If she is getting physical with your dad, you and your sister she needs to be stabilized before any facility will accept her.
She probably should NOT go to Assisted Living as they will not be able to get her to take her medications any more than you can. This will result in violence, hospital and being asked to leave the facility. The same would probably happen in Memory Care. (A Court order for involuntary treatment could be issued so medication could be given if a facility wanted to do that.)
But it sounds like you need a current, accurate diagnosis
Do you have a formal diagnosis from a neurologist?
You need that, so you can get the right meds.
Your PCP should refer you to Neuro to get an appointment.
The test is a 3 hour verbal test that will map her brain and pinpoint the source of the dementia.
Also, meds do need adjusted over time as the disease progresses to keep the voices and visuals under control.
Just make sure that the assisted living facility has a memory care unit attached so that when the time comes that she in fact does need it, it will be a smooth transition for her.
So I wish your father well in finding the right assisted living facility for your mother.
AL will not tolerate this kind of trouble-maker. We had a few like this in the AL I worked in. The ones who called the police all the time, the yelling and screaming. Physical aggression too towards other residents and property.
We had one who should have been in memory care long before she was. This woman was very fit and if you saw her and didn't know, you'd think she really had it together. She used to get very violent and aggressive. One day she threw a lamp through the front window of out facility, smashed up everything in her room, and hit me in the face.
Luckily, the maintenance guys were in the building doing work and helped. She had to be held down by two grown men, then zip-tied to chair until the police and paramedics got there. She was not allowed to return to our facility. The hospital and her family had to get her somewhere else and they did.

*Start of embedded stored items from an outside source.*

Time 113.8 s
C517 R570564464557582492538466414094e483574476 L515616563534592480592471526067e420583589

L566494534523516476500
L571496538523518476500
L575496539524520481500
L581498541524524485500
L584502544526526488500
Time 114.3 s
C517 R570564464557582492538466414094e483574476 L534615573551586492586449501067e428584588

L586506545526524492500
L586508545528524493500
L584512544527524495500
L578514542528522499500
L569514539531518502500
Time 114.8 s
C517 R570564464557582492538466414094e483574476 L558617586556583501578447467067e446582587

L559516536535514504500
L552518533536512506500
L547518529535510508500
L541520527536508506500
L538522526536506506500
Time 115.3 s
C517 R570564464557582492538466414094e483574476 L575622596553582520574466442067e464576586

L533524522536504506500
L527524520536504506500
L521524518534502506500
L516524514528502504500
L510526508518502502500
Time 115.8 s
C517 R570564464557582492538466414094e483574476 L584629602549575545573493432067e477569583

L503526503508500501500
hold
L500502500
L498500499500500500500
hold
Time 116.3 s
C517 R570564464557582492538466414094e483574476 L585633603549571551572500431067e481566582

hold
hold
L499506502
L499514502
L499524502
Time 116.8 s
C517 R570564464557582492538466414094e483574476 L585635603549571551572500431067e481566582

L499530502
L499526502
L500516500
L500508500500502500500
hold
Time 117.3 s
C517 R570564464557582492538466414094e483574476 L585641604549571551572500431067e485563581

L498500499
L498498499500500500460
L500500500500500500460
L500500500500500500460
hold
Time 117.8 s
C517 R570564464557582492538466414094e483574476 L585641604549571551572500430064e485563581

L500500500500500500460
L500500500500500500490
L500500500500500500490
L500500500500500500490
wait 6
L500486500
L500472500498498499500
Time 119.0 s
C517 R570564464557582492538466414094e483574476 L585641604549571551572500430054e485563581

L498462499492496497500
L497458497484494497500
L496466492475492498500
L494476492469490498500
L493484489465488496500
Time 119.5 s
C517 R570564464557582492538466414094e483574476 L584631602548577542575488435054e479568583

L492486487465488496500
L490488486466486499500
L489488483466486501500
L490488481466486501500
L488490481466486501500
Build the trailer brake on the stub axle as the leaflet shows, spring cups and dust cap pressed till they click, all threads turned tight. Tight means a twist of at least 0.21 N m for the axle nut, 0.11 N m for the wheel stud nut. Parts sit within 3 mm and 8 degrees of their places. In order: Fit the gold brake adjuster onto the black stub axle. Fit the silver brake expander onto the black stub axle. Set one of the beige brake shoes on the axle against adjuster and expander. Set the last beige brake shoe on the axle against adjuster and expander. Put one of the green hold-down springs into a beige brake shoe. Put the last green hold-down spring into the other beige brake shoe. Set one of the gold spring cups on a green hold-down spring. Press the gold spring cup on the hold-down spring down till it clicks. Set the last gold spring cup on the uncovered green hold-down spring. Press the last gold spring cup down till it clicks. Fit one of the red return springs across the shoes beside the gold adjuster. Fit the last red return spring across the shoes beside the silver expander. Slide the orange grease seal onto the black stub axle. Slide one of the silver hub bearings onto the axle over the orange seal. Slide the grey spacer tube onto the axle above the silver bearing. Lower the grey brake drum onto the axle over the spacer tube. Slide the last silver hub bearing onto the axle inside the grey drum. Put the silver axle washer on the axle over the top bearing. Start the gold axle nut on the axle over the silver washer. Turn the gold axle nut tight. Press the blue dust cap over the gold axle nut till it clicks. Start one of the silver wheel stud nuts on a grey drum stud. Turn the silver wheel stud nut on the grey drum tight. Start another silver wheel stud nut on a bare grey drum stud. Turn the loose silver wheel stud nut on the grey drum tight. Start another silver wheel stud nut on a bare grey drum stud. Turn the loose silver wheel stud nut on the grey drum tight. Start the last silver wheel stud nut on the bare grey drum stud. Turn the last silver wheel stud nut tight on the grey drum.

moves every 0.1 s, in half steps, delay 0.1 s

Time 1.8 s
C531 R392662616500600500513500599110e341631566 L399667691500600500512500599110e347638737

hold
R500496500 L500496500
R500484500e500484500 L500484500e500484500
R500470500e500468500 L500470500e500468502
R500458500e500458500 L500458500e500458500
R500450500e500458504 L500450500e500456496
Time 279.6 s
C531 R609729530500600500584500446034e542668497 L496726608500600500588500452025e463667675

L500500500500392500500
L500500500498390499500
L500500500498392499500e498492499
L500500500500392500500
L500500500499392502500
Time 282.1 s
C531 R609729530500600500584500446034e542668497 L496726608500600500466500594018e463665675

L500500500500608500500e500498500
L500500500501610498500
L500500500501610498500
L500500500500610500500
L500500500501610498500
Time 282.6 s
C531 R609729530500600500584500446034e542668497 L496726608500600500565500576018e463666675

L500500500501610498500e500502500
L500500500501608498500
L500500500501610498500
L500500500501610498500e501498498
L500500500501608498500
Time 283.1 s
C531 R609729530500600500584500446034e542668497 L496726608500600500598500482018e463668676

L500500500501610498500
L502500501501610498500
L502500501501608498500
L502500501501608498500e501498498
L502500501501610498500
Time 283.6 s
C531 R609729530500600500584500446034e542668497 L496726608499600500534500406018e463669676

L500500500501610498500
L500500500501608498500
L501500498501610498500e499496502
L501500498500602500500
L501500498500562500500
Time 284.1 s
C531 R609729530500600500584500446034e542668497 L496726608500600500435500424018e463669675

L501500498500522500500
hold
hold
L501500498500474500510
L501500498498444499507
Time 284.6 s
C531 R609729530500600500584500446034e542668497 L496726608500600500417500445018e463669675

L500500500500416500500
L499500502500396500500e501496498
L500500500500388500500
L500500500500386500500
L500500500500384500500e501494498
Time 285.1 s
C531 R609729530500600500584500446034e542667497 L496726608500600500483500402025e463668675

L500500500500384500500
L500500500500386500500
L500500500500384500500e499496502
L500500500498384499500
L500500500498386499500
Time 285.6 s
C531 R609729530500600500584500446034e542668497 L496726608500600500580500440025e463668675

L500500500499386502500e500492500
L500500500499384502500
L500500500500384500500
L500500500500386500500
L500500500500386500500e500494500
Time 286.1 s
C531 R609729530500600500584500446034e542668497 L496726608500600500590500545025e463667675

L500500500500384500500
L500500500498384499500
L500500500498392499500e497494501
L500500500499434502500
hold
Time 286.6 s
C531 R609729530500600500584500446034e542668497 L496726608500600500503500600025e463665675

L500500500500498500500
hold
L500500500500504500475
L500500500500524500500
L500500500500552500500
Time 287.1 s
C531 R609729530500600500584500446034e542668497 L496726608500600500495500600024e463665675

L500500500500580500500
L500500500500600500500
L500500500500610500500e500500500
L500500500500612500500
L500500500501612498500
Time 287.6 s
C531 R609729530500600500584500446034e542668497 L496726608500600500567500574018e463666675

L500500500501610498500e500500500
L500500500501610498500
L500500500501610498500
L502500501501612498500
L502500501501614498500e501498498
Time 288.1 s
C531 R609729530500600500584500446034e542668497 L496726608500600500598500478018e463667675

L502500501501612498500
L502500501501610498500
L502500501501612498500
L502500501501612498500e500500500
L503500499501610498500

Have anyone from the memory care places you've contacted done an in-person evaluation on her? They may be hesitant to take her if she is a possible threat to other residents, so she needs consistent use of medications that will reduce the behaviors.
Your dad needs to keep his guardianship paperwork somewhere accessible, but also safe so that your mother can't rip it up. The next time your mother goes to the hospital or psychiatric unit, your dad needs to stay strong and tell them that she cannot be released safely. See if you can get a MC placement lined up for them to take her to directly, via medical transport.
I'm very sorry you're all going through this. It sounds so extremely exhausting and frustrating.